Dear Baby / Gratitude Project

Dear School Board

Many of you may know that school boards across America are being inundated with outraged parents that their children have access to a book that shows a picture of a child with two mommies (or whatever the fuck). Women are screaming at school board members about Critical Race Theory without knowing what it even really is. It’s been particularly ugly in our district- forcing our Board President to resign recently.

Another target in our district is the SEL (Social Emotional Learning) curriculum, which is taught to elementary and middle school students. It’s like 15 minutes a day and it exposes kids to ideas about emotions, empathy, and things like, “It’s okay to be different” (THE HORROR)

I can’t imagine being in public education right now.

Anyway, I wrote the following email and cc’ed all the school board members, including our superintendent, as well as The Baby’s teachers and principal.

Hi School Board Members, 

My name is Beth Wise. I have two children in Richardson schools. My youngest, {The Baby}, is a Kindergartener in {Teacher}’s Active Learning Class at {School} this year. {The Baby} has Down Syndrome and, due to a host of issues, is very developmentally delayed. He doesn’t communicate with words; he can’t walk on his own yet and so he crawls or uses a gait trainer to get around; at 6, he still drinks water out of a baby bottle. Children who aren’t familiar with special needs don’t usually know what to make of him.

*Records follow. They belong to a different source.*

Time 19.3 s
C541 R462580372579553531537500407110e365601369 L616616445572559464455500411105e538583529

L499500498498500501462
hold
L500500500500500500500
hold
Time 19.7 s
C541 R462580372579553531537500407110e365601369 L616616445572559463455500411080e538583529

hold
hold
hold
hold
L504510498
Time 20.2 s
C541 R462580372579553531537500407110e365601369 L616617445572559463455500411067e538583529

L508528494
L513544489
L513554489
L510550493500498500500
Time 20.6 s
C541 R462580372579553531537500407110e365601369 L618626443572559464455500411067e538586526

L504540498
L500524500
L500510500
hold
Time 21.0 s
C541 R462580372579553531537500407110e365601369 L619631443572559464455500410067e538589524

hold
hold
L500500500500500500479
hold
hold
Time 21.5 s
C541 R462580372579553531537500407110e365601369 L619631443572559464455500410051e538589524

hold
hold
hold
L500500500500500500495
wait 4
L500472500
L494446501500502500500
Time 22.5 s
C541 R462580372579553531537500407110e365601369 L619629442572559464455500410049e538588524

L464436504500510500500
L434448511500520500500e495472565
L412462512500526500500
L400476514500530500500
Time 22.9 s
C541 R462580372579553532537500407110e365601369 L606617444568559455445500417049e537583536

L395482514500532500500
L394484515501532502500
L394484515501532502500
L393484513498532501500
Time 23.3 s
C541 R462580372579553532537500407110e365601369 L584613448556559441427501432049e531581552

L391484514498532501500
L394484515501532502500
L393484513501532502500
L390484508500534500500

I’m sure you can imagine that I was very nervous about sending him to school. While (blessedly) {The Baby} doesn’t register how his peers perceive him, I am acutely aware of the scared stares and strange questions we get from kids when we’re out in public. Before the year had started, I had already planned to talk to the regular Kinder class that {The Baby} attends art, music, and PE with to head off any questions or fears the class may have about {The Baby} in the hopes that some of them would befriend him. 

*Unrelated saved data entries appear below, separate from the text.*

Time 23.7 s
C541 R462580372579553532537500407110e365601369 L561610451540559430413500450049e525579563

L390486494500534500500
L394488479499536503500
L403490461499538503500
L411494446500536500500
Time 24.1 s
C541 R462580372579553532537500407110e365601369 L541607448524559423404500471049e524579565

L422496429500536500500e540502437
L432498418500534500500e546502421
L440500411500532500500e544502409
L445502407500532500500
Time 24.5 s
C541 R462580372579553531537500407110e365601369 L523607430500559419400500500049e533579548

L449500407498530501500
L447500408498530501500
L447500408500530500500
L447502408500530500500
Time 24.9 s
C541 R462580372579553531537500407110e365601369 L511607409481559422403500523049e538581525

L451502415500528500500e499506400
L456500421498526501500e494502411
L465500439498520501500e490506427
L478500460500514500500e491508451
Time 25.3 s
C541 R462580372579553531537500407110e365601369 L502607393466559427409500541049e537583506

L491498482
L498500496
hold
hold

It turns out that my worries were unfounded. 

Last week, during PE, {The Baby} was playing a game with {Regular Kinder Teacher}’s Kinder class and the whole class stopped to cheer and clap for {The Baby} as he finished the game. This happened without any adult prompting. {The Baby}’s private duty nurse who goes to school with him related this to me and it nearly had me in tears. 

I recently spoke with {Regular Kinder Teacher} and she mentioned that the Social Emotional Learning (SEL) curriculum covers some of the character traits (kindness, compassion, celebrating differences, etc) that I had hoped to see in {The Baby}’s neurotypical classmates. Instead of being afraid of him or considering him a pariah, his Kinder peers are welcoming him and celebrating his differences. 

I know that the SEL curriculum is under fire right now and I wanted to write you in support of it, as a parent of a child who directly benefits from the lessons taught during this time. Please keep doing what you’re doing.